O primeiro-ministro disse esta segunda-feira que «não há nada escondido» em matéria de défice público e objetivos do país para 2015, lembrando a importância de Portugal cumprir as metas como forma de reduzir a dívida.

«É sabido que ainda precisamos de fazer descer o nosso défice público em 2015, nos termos que ficaram acordados com os nossos credores internacionais, para 2,5% do PIB. Não sabemos ainda com rigor, em termos de valor absoluto, o que é que isso vai significar. Mas haveremos de saber dentro de algum tempo, durante o mês de abril terá de ficar clarificado», declarou Pedro Passos Coelho, que falava perante deputados do PSD na abertura das jornadas parlamentares do partido que decorrem em Viseu até terça-feira.
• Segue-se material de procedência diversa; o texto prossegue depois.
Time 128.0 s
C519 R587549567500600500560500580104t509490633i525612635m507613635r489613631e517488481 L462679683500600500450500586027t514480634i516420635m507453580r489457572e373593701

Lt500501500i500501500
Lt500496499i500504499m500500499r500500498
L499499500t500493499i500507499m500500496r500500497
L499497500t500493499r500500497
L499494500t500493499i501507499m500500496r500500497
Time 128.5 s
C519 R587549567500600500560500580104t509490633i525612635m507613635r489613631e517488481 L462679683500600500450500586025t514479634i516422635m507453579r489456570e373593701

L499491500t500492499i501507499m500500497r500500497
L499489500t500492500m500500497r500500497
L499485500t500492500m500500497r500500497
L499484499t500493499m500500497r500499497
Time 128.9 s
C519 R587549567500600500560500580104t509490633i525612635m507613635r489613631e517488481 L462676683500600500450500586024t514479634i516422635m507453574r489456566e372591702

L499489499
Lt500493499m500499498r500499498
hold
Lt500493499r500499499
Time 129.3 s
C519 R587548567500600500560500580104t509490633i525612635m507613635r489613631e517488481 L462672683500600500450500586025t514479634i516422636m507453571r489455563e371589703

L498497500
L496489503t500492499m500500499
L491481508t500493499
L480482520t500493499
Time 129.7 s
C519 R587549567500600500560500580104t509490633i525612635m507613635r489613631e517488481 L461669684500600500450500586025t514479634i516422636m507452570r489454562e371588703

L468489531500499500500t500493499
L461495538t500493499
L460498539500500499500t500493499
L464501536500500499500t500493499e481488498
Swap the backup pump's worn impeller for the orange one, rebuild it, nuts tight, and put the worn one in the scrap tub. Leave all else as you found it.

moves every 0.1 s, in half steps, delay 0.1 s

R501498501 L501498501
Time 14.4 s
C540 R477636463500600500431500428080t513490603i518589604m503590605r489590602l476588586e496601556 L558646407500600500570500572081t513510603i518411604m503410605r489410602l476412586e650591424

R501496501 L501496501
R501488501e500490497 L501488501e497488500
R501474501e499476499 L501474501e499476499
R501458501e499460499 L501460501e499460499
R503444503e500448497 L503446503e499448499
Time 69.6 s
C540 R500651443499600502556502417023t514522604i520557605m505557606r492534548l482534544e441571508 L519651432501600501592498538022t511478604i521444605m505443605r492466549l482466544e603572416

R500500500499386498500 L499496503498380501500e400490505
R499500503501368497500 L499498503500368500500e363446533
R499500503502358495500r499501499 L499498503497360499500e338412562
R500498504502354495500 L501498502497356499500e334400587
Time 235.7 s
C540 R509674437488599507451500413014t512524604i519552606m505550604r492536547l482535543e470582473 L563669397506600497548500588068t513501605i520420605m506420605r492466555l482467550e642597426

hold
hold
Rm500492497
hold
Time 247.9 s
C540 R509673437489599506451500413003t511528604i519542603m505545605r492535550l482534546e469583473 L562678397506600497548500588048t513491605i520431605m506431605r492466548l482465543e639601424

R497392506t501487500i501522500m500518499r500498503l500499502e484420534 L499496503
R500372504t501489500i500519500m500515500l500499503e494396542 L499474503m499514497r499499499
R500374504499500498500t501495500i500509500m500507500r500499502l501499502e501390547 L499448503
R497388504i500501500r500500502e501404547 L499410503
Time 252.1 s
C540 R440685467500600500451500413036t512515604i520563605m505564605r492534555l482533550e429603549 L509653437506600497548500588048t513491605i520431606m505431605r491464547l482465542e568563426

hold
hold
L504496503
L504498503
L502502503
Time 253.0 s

O governante diz que já se sabe que «entre medidas do lado da despesa e medidas do lado da receita» terá de se encontrar uma combinação «que seja o melhor possível» para reduzir o défice para 2,5% em 2015.

«Não há nada escondido. Não pode haver nada mais público que isto. Os partidos que acham que há uma agenda escondida e que não se devem fazer mais cortes, querem mais défice para o ano? Têm de o dizer. Não podem é dizer que não é possível ter mais cortes e depois cumprir as metas do défice. Não bate a bota com a perdigota», sublinhou Pedro Passos Coelho.

O governante declarou ainda que cumprir a meta do défice é essencial para o trajeto de redução da dívida de Portugal.

«Se não conseguirmos ter um excedente primário externo e outro maior no próximo ano, a nossa dívida aumenta em vez de diminuir», advogou.

O PS, pelo secretário nacional Eurico Brilhante Dias, exigiu hoje ao Governo que não se esconda até depois das eleições europeias e fale com transparência sobre a aplicação de «um novo ciclo de austeridade».

«Não é altura de nos escondermos, é altura de parar com os cortes, de deixar de escavar o buraco da austeridade e de sermos claros. Se vão cortar, digam com transparência, não guardem para depois das eleições mais austeridade», afirmou Eurico Brilhante Dias.

No sábado, o semanário Expresso noticiou que os funcionários públicos poderão perder mais 5% do rendimento em 2015, com a entrada em vigor das novas tabelas salariais e de suplementos, embora o jornal sublinhe que se trata de uma hipótese e que não há ainda uma decisão fechada.

No mesmo dia, à noite, no seu espaço de comentário, na SIC, o ex-líder do PSD Marques Mendes disse que o Conselho de Ministros já começou a discutir o Documento de Estratégia Orçamental para 2015, no qual constam os cortes do próximo ano.

«Já há um número. Os cortes em 2015 vão oscilar entre os 1,5 e 1,7 mil milhões de euros», afirmou.